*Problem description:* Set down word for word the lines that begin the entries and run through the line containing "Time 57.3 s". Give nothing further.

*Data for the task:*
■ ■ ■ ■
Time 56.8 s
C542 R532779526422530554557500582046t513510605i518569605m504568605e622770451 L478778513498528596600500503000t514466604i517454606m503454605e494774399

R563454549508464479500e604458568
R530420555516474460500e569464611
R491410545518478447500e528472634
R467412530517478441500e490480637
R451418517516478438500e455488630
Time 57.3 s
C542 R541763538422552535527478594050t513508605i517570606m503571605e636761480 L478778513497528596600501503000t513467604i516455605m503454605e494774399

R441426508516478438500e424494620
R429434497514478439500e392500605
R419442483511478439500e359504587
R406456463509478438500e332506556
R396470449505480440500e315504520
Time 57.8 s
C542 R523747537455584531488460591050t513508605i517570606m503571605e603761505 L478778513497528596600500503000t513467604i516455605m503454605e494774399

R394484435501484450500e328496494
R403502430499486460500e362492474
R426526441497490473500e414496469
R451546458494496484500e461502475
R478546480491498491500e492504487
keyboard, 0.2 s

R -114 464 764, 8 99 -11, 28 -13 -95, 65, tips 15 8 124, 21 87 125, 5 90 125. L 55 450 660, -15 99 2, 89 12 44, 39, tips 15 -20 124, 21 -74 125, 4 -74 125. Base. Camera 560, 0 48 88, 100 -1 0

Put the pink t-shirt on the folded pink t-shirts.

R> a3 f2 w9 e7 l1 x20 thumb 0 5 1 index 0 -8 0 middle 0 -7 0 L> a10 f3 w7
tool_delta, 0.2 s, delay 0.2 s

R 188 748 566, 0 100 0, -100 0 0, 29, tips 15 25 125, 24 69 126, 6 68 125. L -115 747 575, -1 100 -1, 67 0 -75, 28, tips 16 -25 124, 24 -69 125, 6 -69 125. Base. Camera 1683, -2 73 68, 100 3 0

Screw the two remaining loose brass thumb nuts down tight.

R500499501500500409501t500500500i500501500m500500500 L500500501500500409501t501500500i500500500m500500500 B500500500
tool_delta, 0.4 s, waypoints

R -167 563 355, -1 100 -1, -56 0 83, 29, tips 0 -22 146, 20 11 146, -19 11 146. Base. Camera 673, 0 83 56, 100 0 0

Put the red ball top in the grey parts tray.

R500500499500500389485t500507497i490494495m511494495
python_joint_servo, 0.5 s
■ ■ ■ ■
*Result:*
Time 56.8 s
C542 R532779526422530554557500582046t513510605i518569605m504568605e622770451 L478778513498528596600500503000t514466604i517454606m503454605e494774399

R563454549508464479500e604458568
R530420555516474460500e569464611
R491410545518478447500e528472634
R467412530517478441500e490480637
R451418517516478438500e455488630
Time 57.3 s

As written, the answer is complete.